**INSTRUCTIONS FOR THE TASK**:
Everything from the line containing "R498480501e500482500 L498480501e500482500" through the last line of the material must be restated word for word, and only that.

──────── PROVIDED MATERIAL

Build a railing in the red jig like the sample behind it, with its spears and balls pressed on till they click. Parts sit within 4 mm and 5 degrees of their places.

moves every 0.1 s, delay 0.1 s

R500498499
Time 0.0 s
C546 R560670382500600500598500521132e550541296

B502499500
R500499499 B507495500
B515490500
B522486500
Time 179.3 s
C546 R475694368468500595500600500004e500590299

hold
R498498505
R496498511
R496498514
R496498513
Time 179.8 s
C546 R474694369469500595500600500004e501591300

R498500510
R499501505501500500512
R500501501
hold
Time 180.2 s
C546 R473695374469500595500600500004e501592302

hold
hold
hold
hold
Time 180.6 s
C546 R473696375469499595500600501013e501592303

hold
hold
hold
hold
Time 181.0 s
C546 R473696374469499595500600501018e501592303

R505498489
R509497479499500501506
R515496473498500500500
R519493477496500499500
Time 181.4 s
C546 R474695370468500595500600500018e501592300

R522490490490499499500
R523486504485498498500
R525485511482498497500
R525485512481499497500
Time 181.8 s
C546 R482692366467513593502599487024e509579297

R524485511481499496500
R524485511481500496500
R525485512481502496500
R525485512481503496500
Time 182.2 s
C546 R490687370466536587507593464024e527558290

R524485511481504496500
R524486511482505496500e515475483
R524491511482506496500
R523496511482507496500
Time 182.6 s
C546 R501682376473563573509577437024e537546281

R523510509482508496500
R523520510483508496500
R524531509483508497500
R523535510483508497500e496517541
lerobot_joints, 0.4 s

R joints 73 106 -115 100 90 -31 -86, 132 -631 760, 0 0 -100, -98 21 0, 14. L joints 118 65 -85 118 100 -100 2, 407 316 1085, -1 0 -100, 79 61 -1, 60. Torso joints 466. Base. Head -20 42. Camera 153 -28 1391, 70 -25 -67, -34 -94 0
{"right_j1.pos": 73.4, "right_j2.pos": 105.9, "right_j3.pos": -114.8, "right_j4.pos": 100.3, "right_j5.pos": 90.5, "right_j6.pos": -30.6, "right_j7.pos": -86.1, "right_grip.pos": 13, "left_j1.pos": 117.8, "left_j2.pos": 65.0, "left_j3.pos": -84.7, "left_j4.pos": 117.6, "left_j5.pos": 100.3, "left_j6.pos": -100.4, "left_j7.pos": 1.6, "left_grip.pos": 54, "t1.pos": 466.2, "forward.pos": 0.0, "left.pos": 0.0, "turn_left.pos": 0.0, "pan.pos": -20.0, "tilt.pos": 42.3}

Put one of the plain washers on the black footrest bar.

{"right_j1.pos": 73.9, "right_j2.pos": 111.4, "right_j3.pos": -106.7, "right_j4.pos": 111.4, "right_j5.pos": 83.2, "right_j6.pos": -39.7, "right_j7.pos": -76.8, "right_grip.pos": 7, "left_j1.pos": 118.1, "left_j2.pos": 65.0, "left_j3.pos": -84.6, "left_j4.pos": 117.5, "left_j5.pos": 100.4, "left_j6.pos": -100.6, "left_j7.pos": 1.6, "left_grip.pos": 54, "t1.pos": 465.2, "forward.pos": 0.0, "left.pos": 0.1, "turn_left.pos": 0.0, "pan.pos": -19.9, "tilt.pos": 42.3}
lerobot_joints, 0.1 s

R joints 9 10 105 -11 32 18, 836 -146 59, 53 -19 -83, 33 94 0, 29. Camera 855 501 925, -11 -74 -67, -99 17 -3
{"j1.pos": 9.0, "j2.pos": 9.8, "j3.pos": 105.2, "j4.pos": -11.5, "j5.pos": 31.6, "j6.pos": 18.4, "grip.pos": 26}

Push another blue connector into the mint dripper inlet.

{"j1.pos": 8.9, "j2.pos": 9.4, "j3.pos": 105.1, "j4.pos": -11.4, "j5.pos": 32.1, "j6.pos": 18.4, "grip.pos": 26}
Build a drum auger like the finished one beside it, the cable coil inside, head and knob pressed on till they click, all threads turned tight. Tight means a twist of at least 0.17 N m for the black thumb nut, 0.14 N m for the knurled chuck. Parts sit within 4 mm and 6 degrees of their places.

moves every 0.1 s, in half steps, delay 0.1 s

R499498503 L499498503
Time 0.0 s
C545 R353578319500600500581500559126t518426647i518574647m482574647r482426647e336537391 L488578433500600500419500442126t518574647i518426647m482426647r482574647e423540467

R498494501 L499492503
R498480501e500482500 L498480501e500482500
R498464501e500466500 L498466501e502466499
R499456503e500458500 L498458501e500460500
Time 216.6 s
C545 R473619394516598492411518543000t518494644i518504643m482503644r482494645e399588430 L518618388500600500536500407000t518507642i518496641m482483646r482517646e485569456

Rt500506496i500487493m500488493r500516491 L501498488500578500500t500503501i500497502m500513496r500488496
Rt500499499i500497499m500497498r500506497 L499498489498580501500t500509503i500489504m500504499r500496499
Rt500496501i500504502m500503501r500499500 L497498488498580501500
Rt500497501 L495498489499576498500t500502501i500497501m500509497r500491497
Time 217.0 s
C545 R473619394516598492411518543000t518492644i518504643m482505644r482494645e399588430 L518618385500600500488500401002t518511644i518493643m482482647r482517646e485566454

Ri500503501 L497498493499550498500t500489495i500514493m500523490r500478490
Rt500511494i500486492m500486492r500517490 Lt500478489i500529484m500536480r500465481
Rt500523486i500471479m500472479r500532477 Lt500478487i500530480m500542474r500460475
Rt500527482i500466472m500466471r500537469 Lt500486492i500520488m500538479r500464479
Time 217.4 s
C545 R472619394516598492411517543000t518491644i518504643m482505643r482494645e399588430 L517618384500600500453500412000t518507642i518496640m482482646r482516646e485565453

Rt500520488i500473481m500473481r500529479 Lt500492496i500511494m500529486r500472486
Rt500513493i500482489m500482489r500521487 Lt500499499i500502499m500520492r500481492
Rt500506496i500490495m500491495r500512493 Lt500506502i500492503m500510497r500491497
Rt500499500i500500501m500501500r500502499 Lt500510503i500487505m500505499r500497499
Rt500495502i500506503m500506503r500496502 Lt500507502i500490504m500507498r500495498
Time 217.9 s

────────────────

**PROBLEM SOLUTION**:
R498480501e500482500 L498480501e500482500
R498464501e500466500 L498466501e502466499
R499456503e500458500 L498458501e500460500
Time 216.6 s
C545 R473619394516598492411518543000t518494644i518504643m482503644r482494645e399588430 L518618388500600500536500407000t518507642i518496641m482483646r482517646e485569456

Rt500506496i500487493m500488493r500516491 L501498488500578500500t500503501i500497502m500513496r500488496
Rt500499499i500497499m500497498r500506497 L499498489498580501500t500509503i500489504m500504499r500496499
Rt500496501i500504502m500503501r500499500 L497498488498580501500
Rt500497501 L495498489499576498500t500502501i500497501m500509497r500491497
Time 217.0 s
C545 R473619394516598492411518543000t518492644i518504643m482505644r482494645e399588430 L518618385500600500488500401002t518511644i518493643m482482647r482517646e485566454

Ri500503501 L497498493499550498500t500489495i500514493m500523490r500478490
Rt500511494i500486492m500486492r500517490 Lt500478489i500529484m500536480r500465481
Rt500523486i500471479m500472479r500532477 Lt500478487i500530480m500542474r500460475
Rt500527482i500466472m500466471r500537469 Lt500486492i500520488m500538479r500464479
Time 217.4 s
C545 R472619394516598492411517543000t518491644i518504643m482505643r482494645e399588430 L517618384500600500453500412000t518507642i518496640m482482646r482516646e485565453

Rt500520488i500473481m500473481r500529479 Lt500492496i500511494m500529486r500472486
Rt500513493i500482489m500482489r500521487 Lt500499499i500502499m500520492r500481492
Rt500506496i500490495m500491495r500512493 Lt500506502i500492503m500510497r500491497
Rt500499500i500500501m500501500r500502499 Lt500510503i500487505m500505499r500497499
Rt500495502i500506503m500506503r500496502 Lt500507502i500490504m500507498r500495498
Time 217.9 s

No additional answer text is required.